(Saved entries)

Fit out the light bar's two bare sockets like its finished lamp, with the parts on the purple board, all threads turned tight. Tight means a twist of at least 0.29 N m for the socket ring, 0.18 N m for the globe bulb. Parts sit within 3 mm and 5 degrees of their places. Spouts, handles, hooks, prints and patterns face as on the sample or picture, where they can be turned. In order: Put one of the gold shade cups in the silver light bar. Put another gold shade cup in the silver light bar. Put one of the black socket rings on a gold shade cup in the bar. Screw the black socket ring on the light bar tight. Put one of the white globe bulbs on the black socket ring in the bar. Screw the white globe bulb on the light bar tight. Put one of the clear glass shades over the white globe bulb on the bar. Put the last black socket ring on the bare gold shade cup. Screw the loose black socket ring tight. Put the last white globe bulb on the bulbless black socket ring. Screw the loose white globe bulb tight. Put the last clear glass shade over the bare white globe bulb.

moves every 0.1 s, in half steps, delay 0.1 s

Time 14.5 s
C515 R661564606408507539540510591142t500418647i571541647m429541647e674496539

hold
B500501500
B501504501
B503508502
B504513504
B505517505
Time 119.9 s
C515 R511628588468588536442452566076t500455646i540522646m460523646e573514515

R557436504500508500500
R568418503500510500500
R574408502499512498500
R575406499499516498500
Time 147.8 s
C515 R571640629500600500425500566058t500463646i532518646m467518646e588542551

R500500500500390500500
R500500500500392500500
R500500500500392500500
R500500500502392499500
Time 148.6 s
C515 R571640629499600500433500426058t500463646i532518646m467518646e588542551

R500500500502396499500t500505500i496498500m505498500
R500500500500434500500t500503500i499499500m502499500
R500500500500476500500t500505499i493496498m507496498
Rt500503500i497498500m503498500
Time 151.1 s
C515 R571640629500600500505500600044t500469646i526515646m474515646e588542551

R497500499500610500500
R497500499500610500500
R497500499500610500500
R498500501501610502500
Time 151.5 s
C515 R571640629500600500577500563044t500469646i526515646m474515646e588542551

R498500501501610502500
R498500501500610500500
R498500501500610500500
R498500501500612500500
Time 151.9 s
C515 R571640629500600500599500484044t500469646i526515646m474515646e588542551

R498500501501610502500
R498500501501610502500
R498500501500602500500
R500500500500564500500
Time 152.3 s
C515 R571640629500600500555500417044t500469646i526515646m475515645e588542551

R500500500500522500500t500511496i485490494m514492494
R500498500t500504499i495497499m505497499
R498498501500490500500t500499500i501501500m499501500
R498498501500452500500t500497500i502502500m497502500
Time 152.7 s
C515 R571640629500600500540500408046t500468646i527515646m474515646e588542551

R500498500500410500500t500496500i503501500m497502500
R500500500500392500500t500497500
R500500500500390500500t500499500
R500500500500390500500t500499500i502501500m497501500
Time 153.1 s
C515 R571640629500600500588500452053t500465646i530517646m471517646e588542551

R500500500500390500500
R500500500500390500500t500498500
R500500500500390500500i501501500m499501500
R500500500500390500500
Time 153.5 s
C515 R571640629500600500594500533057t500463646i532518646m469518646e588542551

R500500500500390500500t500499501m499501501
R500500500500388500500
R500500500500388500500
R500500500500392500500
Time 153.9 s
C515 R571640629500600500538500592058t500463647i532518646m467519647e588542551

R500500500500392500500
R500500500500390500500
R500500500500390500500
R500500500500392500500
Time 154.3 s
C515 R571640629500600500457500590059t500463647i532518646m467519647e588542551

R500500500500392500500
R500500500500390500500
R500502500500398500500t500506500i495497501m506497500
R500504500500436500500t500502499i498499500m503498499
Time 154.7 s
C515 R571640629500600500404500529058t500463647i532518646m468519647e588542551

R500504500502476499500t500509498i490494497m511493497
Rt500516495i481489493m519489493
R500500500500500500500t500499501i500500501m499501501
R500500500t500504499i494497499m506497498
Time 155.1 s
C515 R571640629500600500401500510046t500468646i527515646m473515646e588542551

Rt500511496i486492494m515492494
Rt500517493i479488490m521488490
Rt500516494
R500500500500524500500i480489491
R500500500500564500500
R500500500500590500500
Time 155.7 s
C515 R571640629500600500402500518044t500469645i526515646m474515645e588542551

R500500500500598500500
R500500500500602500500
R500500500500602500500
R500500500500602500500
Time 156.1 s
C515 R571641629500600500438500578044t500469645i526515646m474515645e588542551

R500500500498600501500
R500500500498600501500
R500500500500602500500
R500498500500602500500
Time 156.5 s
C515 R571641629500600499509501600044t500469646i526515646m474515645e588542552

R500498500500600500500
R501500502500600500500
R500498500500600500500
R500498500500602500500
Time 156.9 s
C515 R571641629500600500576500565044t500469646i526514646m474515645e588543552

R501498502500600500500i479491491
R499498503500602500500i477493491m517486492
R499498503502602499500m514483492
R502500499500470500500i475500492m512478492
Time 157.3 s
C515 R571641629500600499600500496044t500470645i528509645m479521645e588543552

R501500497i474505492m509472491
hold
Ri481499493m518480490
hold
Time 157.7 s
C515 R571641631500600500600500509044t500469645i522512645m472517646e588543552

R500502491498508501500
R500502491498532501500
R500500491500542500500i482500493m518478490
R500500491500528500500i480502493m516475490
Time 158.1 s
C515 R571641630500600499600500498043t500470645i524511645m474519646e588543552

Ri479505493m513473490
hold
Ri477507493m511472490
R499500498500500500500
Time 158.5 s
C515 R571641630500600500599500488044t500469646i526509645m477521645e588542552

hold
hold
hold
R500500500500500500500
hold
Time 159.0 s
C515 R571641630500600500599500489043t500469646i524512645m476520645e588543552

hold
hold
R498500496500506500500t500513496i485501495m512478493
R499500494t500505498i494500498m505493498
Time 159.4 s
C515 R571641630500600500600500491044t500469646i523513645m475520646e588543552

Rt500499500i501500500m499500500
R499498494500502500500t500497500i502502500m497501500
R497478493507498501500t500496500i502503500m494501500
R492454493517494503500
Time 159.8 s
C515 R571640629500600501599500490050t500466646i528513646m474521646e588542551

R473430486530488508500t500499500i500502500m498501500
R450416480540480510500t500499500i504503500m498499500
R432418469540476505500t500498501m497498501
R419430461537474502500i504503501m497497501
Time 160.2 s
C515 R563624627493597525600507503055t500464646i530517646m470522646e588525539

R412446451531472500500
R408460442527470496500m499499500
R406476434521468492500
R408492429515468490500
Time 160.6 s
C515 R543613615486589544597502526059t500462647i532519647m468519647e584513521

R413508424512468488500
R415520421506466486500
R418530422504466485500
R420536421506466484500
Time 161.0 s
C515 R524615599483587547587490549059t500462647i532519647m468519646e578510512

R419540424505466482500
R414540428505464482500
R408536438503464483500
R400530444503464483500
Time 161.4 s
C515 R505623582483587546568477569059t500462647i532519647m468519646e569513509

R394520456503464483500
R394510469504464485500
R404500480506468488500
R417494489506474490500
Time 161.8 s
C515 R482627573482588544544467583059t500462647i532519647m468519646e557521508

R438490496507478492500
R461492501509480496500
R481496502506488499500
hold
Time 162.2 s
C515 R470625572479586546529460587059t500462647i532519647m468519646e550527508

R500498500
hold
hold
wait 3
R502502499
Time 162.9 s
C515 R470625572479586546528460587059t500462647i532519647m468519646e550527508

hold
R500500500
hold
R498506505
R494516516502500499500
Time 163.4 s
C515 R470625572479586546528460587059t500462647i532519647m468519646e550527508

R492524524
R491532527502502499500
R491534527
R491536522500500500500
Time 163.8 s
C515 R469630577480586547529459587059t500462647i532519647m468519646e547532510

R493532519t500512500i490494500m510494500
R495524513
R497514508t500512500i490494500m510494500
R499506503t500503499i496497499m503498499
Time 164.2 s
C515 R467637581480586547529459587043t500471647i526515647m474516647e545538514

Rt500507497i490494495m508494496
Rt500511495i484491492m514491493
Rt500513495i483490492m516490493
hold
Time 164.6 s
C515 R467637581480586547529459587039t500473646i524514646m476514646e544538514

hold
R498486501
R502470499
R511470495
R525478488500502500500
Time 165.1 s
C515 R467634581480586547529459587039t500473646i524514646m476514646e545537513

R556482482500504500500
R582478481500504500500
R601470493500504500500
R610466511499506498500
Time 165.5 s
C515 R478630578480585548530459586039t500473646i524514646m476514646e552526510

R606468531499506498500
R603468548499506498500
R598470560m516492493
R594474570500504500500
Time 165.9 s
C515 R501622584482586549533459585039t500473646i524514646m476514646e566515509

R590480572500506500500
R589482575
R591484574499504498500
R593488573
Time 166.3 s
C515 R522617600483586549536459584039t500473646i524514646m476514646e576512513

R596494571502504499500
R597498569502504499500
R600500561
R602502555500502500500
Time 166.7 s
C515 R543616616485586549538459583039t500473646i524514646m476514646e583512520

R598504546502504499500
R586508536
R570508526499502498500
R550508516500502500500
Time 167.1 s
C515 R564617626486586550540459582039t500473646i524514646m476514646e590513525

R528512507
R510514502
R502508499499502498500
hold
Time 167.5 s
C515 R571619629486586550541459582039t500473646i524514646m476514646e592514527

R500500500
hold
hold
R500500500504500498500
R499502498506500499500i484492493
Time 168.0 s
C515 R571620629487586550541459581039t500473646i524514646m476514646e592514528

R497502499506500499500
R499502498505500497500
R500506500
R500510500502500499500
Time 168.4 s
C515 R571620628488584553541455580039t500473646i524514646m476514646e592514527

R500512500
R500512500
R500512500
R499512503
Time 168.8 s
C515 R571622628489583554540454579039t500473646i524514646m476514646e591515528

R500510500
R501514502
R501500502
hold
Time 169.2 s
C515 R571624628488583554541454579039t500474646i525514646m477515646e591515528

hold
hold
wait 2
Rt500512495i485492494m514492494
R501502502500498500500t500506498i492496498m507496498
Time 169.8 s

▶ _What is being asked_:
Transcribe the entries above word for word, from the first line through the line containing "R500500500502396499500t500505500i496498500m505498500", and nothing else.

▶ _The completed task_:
Fit out the light bar's two bare sockets like its finished lamp, with the parts on the purple board, all threads turned tight. Tight means a twist of at least 0.29 N m for the socket ring, 0.18 N m for the globe bulb. Parts sit within 3 mm and 5 degrees of their places. Spouts, handles, hooks, prints and patterns face as on the sample or picture, where they can be turned. In order: Put one of the gold shade cups in the silver light bar. Put another gold shade cup in the silver light bar. Put one of the black socket rings on a gold shade cup in the bar. Screw the black socket ring on the light bar tight. Put one of the white globe bulbs on the black socket ring in the bar. Screw the white globe bulb on the light bar tight. Put one of the clear glass shades over the white globe bulb on the bar. Put the last black socket ring on the bare gold shade cup. Screw the loose black socket ring tight. Put the last white globe bulb on the bulbless black socket ring. Screw the loose white globe bulb tight. Put the last clear glass shade over the bare white globe bulb.

moves every 0.1 s, in half steps, delay 0.1 s

Time 14.5 s
C515 R661564606408507539540510591142t500418647i571541647m429541647e674496539

hold
B500501500
B501504501
B503508502
B504513504
B505517505
Time 119.9 s
C515 R511628588468588536442452566076t500455646i540522646m460523646e573514515

R557436504500508500500
R568418503500510500500
R574408502499512498500
R575406499499516498500
Time 147.8 s
C515 R571640629500600500425500566058t500463646i532518646m467518646e588542551

R500500500500390500500
R500500500500392500500
R500500500500392500500
R500500500502392499500
Time 148.6 s
C515 R571640629499600500433500426058t500463646i532518646m467518646e588542551

R500500500502396499500t500505500i496498500m505498500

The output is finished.